While the uncertainty surrounding the spread of the coronavirus is very unsettling on a human level, as fears heighten that the spread of the virus will worsen, the impact on both global and domestic financial markets is also becoming increasingly unsettling.

After an extended period of above-average returns, 2020 has been much more difficult due to the coronavirus outbreak, with February and March being particularly volatile, impacting investment balances, before markets rebounded over the next four months.

Market declines can occur when investors are forced to reassess expectations for the future and this is now happening as investors consider the impact on governments, companies and households as restrictions are put in place as all efforts are made to stop the spread of the virus.


Our strategy

At Hales Douglass Financial Services, we understand and have been educating clients for some time, that investment markets are cyclical in nature and will never just continue to rise indefinitely. Market cycles are characterised by several good years of returns followed by generally a year or two of negative returns. While the trigger of a downturn is not always predicted, it is a normal and anticipated outcome of investing in growth investments.

You should not be surprised to receive statements with negative returns for short periods of time. It is the one thing that we guarantee will occur from time to time as a result of having exposure to growth based investments.

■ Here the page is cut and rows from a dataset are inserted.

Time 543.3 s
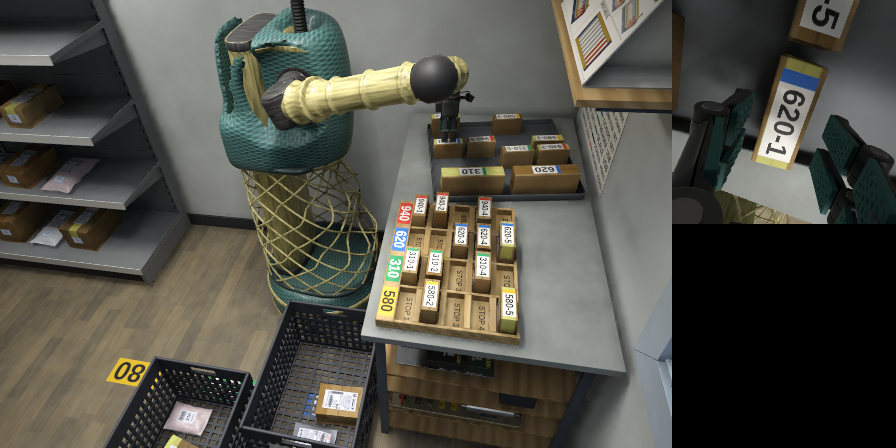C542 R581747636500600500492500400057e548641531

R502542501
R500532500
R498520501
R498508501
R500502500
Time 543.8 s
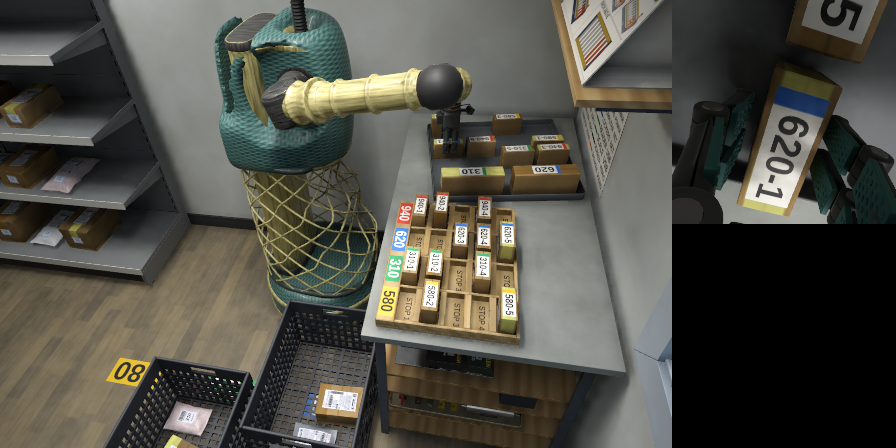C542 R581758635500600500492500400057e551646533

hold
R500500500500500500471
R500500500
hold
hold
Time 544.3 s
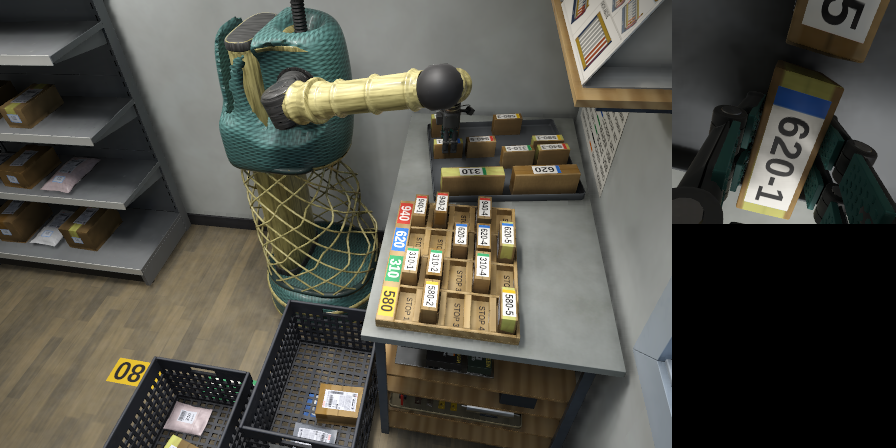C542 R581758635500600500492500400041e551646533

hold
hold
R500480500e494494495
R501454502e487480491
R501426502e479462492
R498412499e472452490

How have we positioned our clients’ portfolios?

In times such as these, we believe the best course of action is to have your funds positioned in a diversified portfolio of quality long term investments.

For our clients in pension phase, your portfolio is constructed to include a sufficient allocation to more defensive investments such as cash and fixed interest to draw on during a downturn. Our advice is to remain patient with the growth assets in your portfolio in order to benefit from solid long term returns.

We have been positioning portfolios more defensively through the process of taking profits from the investments that have performed well (i.e. Australian and International shares) and topping up cash levels in preparation for the next inevitable downturn. We will never say we can time when markets will become negative, but we do know the cyclical nature of growth based investments.

For our clients still accumulating, superannuation is a long term investment and market downturns can be opportunities to purchase assets at depressed prices via superannuation guarantee or personal contributions.

Our investment philosophy takes considerable care to ensure our clients are invested in well-diversified portfolios of high-quality, long term investments.

This does not mean, however, that your funds will be insulated completely from what is going on in global investment markets. Unfortunately, you can be invested in good quality investments, but their value will still decline as negative sentiment over the short term impacts of the spread of the coronavirus causes all markets to fall.

Investments are for the long term

Investments should be based with a long term view. Market volatility and negative investment markets are a normal and anticipated part of the investment cycle over the short term. Our clients’ portfolios have been constructed with a long term view and to weather events such as those we are currently experiencing.